C’è sempre un adepto di Cambridge Analytica nel ‘cerchio magico’ del presidente Trump: dopo averne cacciato Steve Bannon, il suo guru, che ne era un ispiratore, il magnate richiama in servizio, come Consigliere per la Sicurezza nazionale, John Bolton, ‘super-conservatore’ di lungo corso, finito un po’ nel dimenticatoio. E il New York Times scopre che Bolton è stato tra i primi clienti a beneficiare del ‘datagate’ in cui sta annaspando Facebook.
Il giornale scrive che il comitato politico creato da Bolton ingaggiò la Cambridge Analytica nell’agosto 2014 e le pagò circa 1,2 mln di dollari nei due anni successivi. Che uso abbia poi fatto dei dati ottenuti non è chiaro. Ma di trasparente, nei percorsi di Bolton, c’è ben poco.
Un paio di baffoni spioventi, apparentemente ispidi e incolti, sale e pepe già una vita fa, che coprono in parte una faccia rotonda, dietro cui si trincera il sorriso nervoso e grintoso di uno dei più bruschi e aggressivi diplomatici americani: John Bolton è tutto questo e poco più, fin da quando George W. Bush lo fece sotto-segretario di Stato e lo mandò poi a rappresentare gli Usa all’Onu. Una nomina che il presidente dovette imporre al Senato, che non l’avrebbe mai approvata.
Di Bolton, sempre il New York Times ieri scriveva: “Se il presidente Trump cercava un consigliere per la Sicurezza nazionale adeguato al suo atteggiamento drastico e incline al confronto, ha trovato la persona giusta”.
Siamo al terzo consigliere per la sicurezza di questa presidenza ancora breve, ma già fittissima d’avvicendamenti. Il licenziamento di H.R. McMaster era scontato dopo che il generale, succeduto a un altro generale, Michel Flynn, ‘bruciato’ dal Russiagate, aveva giudicato “inconfutabile” l’ingerenza russa in Usa 2016 – un fatto mai ammesso dal presidente -.
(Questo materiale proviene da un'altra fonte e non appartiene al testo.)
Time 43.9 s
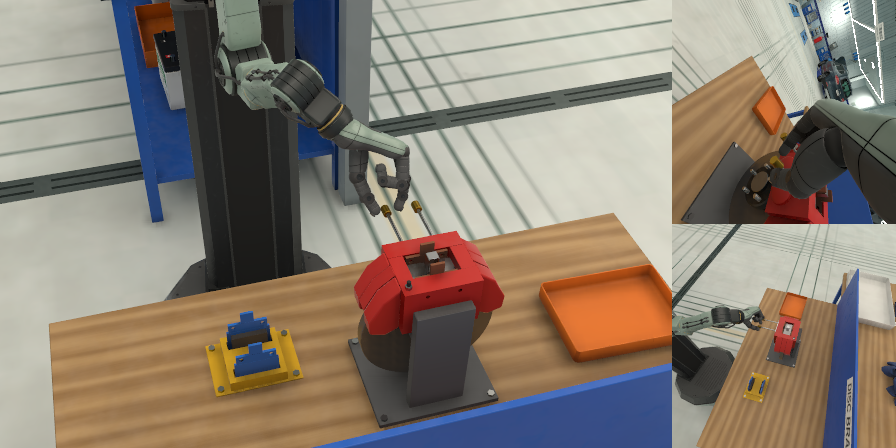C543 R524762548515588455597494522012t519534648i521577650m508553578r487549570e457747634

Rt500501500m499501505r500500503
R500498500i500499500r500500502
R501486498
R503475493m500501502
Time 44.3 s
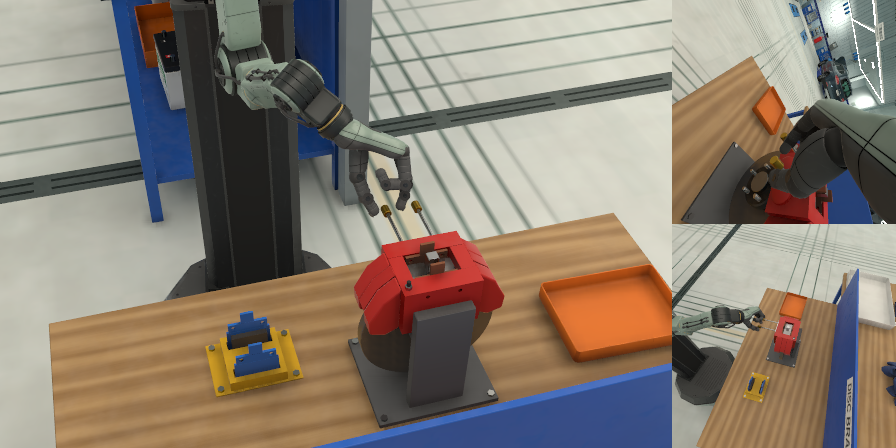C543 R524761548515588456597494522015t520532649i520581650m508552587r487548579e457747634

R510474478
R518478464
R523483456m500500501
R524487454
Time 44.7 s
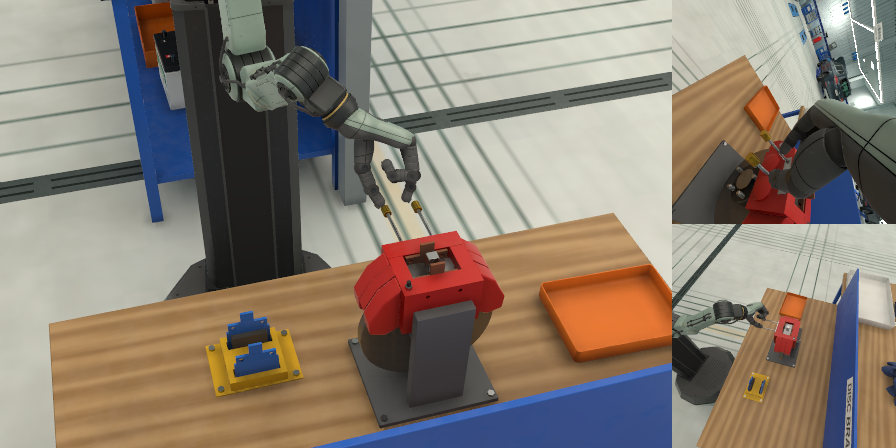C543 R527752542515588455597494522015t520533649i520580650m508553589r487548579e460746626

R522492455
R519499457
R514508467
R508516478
La scelta di Bolton conferma la svolta drastica, nei modi – e forse non solo -, della politica estera e di sicurezza degli Stati Uniti: in coppia con il nuovo segretario di Stato Mike Pompeo, Bolton ha già invocato un’azione militare contro la Corea del Nord e ha definito l’accordo nucleare con l’Iran “un massiccio smacco strategico”.
Quello che risulta dall’ennesimo viavai alla Casa Bianca è “una delle squadre di sicurezza nazionale “più aggressive” nella storia degli Stati Uniti. E l’allontanamento di McMaster conferma l’idiosincrasia del presidente per i consiglieri che non gli danno sempre ragione.
Nato a Baltimora, nel Maryland, nel 1948, prima di entrare nell’Amministrazione Bush Bolton era stato vicepresidente vicario dell’American Entreprise Institute (Aei), il think tank neo-con di cui fanno parte, tra l’altro, Richard Perle e Paul Wolfowitz, gli isopiratori dell’invasione dell’Iraq. Legato all’Nra, la lobby delle armi, Bolton non ha avuto ruolo nell’Amministrazione Obama ed è stato fin dall’inizio fra i sostenitori di Trump.
Il presidente, che in una settimana ha quasi completamente rifatto il team estero e di sicurezza, sempre a colpi di tweet – resta al suo posto solo il capo del Pentagono, un altro generale, James Mattis -, digrigna i denti al Mondo, con i dazi alla Cina, ma anche al Congresso: il braccio di ferro sul bilancio minaccia di condurre all’ennesimo shutdown – sarebbe il terzo dall’inizio dell’anno -.